Il film "Una scomoda circostanza" resta curioso anche solo nel percorso cinematografico del regista Darren Aronofsky

È difficile spiegare cosa abbia spinto Darren Aronofsky a realizzare Una scomoda circostanza: al primo sguardo il film sembrerebbe una concessione alimentare agli studios, uno di quei film che si fanno per rimediare a un precedente insuccesso o per convincere le produzioni a realizzare un film successivo molto meno commerciale. 



Eppure, al di là del fatto che il regista sembrava immune a questo tipo di operazioni, il suo precedente The Whale, che appariva operazione tutt’altro che commerciale – un uomo gravemente obeso, solo in una stanza, a interagire con poche persone e a riflettere sulla sua condizione – era stato un successo arthouse, mentre questa nuova commedia noir, piena d’azione e vitalità è stata una delusione economica.



Fuori dalle questioni pecuniarie, che dimostrano solo l’imprevedibilità del cinema e dei meccanismi hollywoodiani, il film Una scomoda circostanza resta curioso anche solo nel percorso cinematografico del regista, autore capace di ondeggiare tra gli apici e gli abissi, ma sempre con la voglia precisa di colpire lo spettatore, spesso scioccarlo o perlomeno schiaffeggiarlo, ma che in questa occasione ha deciso di stargli a fianco.

Il film Una scomoda circostanza parte da un romanzo di Charlie Huston (“A tuo rischio e pericolo”), anche sceneggiatore del film, e racconta di Hank (Austin Butler), ex-promessa del baseball ora barista, che viene coinvolto in un giro di droga e criminali loschissimi dal suo vicino di casa Russ (Matt Smith, con incredibile cresta punk), perdendo molto – a partire da un rene -, ma forse trovando la strada per cambiare la sua vita.



Una scomoda circostanza è ambientato alla fine degli anni ’90 e questo spiega un’aria post-punk, data non solo dai capelli di Smith, ma soprattutto dagli ambienti, dai personaggi, dal tono del racconto che pare sospeso tra la goliardia di Guy Ritchie e l’idiota profondità dei Coen e dalla musica, suonata dagli Idles e composta assieme a Rob Simonsen. Insomma, una sarabanda di azione, violenza ironica e personaggi paradossali che a prima vista sembrano lontani dalla personalità del regista.

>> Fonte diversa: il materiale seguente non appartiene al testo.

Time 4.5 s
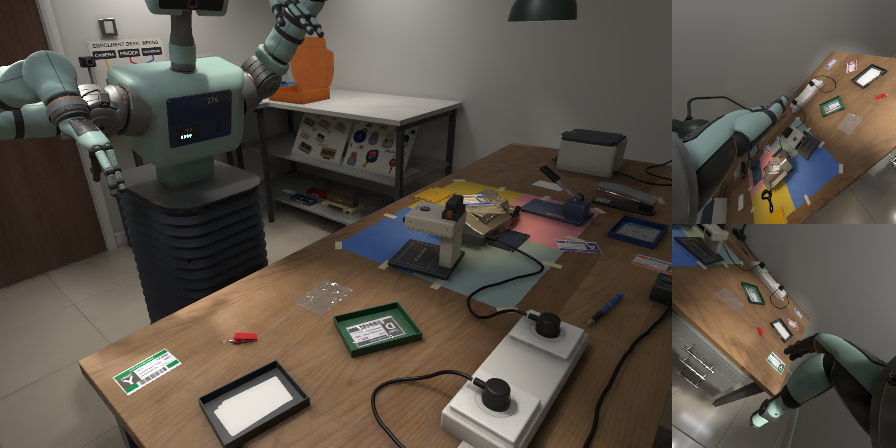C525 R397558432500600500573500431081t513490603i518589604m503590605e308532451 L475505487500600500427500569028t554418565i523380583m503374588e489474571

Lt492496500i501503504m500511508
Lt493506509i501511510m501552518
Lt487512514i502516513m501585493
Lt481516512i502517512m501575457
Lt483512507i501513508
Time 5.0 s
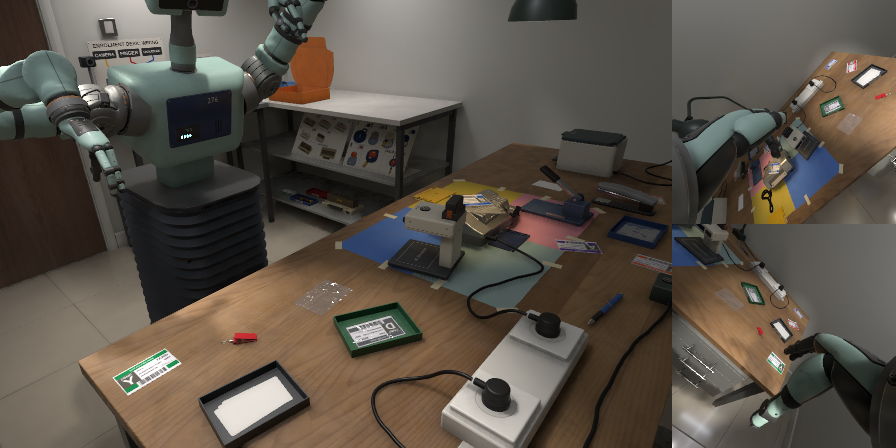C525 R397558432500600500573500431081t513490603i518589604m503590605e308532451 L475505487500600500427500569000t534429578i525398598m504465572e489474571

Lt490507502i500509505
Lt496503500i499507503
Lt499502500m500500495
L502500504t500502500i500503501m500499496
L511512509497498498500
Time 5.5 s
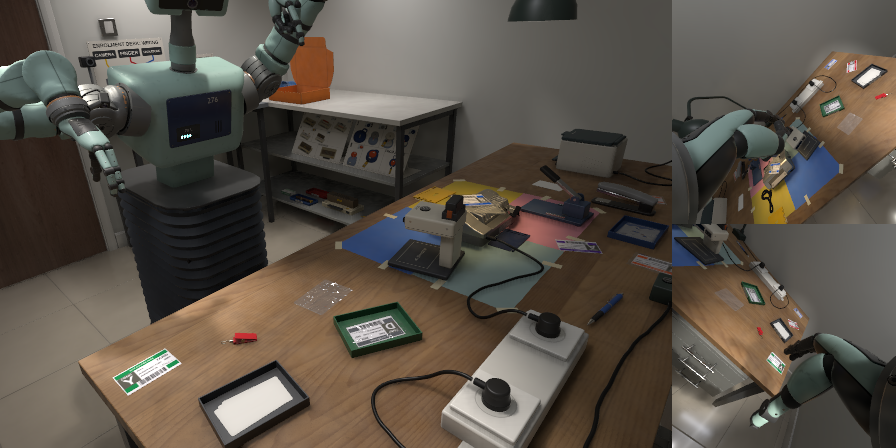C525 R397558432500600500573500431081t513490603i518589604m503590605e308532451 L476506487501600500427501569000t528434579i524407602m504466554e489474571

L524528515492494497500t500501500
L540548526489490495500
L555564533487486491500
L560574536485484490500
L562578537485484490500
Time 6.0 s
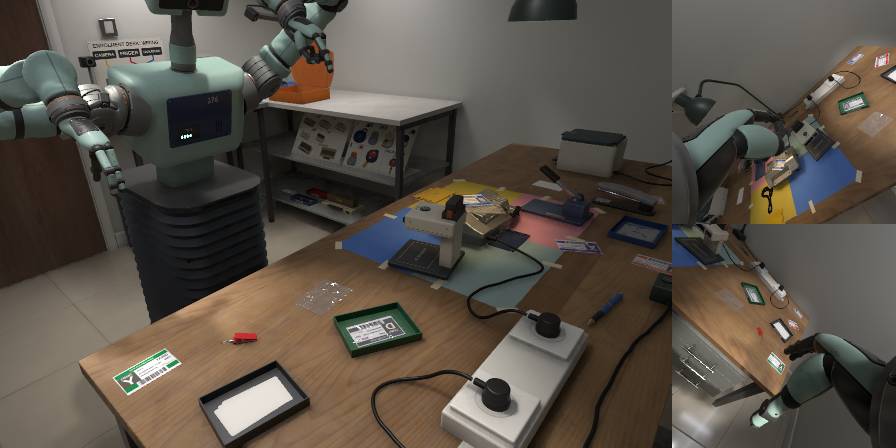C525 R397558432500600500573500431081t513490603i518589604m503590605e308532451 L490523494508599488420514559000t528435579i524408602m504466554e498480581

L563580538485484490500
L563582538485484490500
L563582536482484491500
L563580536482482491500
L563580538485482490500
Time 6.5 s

Aronofsky però dimostra di essere un regista piuttosto intelligente perché da una parte sta al gioco della sceneggiatura, la asseconda con ironia e un certo vigore, anche quando gli snodi richiedono una forte sospensione dell’incredulità, dall’altra riesce ad apporre il proprio marchio anche in mezzo a balordi ebrei ortodossi o russi (interpretati da attori famosi in vacanza premio, come gli irresistibili Vincent D’Onofrio e Liev Schreiber), ovvero lavorare sulle sensazioni fisiche, sulla trasmissione degli effetti della violenza sul corpo tramite le immagini, filo conduttore dell’intera sua opera.

In questo modo, Aronofsky riesce a non prendersi troppo sul serio – e la mancanza d’ironia è uno dei limiti di un cinema che punta sempre al sublime e non sa cogliere quando sta cadendo nel ridicolo – e al tempo stesso non abdicare alle richieste delle major (produce Columbia, distribuisce Sony), cercando il piacere del pubblico e l’interesse personale.

La fusione è riuscita, tutti sembravano accontentati: il rifiuto del pubblico testimonia, in modo anche corroborante, che nell’era degli algoritmi e del controllo totale, anche il cinema si concede ancora le sue imprevedibilità.